Does mass really follow the additive property? I've heard people talking about how photons, individually, are massless but when they're together as a group, they exhibit mass. This clearly shows that mass generally doesn't follow the additive property. Is this fact true?
If yes, why do we use the additive property of masses while solving problems?
 A: Mass as a definition exists in two different physics frameworks. The classical framework where there is Euclidean geometry, where it is defined by $F=ma$, the second law of motion . The kinematics are defined by three vectors( x,y,z) and time independently  by clocks.  In this framework masses are additive .
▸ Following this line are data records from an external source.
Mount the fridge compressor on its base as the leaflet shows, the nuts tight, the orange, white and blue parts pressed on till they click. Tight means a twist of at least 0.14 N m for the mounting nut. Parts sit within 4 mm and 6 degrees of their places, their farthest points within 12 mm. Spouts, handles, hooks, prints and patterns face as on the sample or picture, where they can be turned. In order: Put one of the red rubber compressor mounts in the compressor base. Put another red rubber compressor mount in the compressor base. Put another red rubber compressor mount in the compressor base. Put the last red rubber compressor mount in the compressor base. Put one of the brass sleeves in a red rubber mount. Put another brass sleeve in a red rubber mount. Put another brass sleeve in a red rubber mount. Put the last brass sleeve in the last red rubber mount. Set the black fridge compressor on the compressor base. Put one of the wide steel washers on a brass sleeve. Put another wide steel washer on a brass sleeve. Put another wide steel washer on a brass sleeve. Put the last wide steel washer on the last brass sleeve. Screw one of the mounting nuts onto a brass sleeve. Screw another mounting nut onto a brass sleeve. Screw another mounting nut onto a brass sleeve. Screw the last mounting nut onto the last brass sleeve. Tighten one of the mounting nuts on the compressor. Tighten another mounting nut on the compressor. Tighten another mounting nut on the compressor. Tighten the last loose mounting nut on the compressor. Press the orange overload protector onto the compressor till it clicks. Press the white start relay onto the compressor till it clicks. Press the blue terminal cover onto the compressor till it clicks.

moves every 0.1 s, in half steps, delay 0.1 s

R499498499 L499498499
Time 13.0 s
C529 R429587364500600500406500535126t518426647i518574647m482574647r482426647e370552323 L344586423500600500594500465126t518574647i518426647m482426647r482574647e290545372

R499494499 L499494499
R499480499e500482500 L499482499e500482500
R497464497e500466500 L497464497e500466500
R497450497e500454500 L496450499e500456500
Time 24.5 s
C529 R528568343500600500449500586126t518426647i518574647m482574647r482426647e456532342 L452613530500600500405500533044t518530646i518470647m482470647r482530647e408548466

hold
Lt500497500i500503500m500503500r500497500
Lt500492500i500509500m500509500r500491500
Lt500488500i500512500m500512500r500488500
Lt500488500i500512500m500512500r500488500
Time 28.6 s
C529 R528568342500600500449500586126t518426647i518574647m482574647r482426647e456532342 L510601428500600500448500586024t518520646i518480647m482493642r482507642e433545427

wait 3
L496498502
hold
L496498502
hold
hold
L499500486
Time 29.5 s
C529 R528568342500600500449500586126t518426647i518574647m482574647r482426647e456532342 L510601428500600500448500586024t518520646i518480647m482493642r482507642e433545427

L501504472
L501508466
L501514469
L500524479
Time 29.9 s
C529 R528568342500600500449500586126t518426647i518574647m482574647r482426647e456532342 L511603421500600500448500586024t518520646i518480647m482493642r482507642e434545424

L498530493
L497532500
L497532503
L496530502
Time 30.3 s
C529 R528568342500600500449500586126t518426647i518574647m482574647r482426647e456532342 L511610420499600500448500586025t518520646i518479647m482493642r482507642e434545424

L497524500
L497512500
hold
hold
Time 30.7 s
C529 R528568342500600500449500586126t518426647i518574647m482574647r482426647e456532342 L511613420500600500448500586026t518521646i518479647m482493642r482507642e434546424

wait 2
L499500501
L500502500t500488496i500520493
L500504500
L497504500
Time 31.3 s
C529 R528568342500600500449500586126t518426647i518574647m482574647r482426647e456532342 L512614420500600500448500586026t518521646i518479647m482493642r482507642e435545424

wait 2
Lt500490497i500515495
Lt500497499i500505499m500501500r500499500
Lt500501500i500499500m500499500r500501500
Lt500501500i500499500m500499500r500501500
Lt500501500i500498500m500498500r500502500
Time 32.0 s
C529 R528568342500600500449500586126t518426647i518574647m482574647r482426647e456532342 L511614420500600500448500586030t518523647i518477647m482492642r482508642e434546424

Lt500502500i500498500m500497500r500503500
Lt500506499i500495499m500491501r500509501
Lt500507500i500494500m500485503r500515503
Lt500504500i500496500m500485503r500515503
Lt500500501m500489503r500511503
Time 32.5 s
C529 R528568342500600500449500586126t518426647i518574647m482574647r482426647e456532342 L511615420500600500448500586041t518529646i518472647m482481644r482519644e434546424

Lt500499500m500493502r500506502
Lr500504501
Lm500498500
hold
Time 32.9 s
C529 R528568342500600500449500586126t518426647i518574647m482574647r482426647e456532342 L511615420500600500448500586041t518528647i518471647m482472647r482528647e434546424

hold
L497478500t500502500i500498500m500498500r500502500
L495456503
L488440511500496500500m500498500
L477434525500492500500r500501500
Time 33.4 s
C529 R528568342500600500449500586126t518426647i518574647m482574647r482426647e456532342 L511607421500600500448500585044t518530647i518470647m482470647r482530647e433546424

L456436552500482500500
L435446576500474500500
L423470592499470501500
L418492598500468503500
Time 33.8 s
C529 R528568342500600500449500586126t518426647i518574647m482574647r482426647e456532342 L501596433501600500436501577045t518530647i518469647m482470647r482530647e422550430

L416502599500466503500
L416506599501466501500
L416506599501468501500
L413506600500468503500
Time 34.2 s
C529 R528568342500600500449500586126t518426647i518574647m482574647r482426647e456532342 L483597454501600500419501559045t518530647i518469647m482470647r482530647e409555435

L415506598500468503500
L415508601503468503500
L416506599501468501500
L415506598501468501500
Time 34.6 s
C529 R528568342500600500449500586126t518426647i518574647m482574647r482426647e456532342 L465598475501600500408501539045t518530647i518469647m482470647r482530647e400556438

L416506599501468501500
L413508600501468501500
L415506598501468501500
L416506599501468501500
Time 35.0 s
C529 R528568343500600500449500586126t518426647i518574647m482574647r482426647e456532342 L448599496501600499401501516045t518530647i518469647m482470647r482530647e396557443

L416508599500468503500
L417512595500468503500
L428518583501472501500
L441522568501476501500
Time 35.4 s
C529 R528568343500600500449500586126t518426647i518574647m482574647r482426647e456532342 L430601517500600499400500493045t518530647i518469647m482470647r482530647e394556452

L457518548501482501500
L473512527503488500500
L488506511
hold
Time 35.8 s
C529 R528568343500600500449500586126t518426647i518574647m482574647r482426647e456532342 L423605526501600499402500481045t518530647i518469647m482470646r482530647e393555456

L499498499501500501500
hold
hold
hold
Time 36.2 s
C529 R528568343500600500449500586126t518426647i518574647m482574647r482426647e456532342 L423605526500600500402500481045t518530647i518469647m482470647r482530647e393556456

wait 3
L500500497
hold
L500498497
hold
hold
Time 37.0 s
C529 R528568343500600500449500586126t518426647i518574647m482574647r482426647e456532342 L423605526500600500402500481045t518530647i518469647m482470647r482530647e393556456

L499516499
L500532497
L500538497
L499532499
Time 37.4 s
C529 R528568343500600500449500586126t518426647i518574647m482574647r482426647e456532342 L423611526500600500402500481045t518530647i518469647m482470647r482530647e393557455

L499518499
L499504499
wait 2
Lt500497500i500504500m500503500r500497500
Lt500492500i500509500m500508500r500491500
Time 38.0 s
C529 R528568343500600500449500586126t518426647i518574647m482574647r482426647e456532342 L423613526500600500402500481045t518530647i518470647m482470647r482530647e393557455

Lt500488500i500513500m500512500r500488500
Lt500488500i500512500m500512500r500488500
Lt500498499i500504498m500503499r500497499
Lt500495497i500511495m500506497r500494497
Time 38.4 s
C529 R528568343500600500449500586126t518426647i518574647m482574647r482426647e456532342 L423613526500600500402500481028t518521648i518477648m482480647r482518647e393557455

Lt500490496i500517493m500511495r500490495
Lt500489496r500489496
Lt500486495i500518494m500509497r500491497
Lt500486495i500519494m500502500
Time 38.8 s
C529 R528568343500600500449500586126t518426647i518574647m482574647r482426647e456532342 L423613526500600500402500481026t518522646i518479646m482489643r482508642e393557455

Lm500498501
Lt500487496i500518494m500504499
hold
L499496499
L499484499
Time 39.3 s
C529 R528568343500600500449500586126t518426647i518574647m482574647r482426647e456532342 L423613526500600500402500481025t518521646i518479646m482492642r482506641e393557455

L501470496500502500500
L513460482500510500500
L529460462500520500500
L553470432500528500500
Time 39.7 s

Then there is the framework of special relativity, which works  with four vectors, where space and time define one four vector. In this framework the "length" of the  (energy, momentum) four  vector  defines the invariant mass, which does not change under Lorentz transformations . In this framework, adding algebraically the four vectors gives a new four vector with a new invariant mass that is not the addition of the individual masses, but larger. This is the framework of nuclear reactions and high energies and velocities. Photons as moving with the velocity of light are described by four vectors each with zero invariant mass. The addition of two photon four vectors has an invariant mass. The meson pi0 decays into two photons, the four vectors of those two photons added have the invariant mass of the pi0, even though the photons have zero invariant mass.
For low energies and velocities, the two definitions coincide  mathematically within errors. 
A: The people you have heard talking about this are wrong. All photons are massless, but they do possess momentum, and that momentum gives rise to reaction forces whereby light exerts a push on things it strikes. 
For ordinary, everyday circumstances we experience on earth, mass is additive.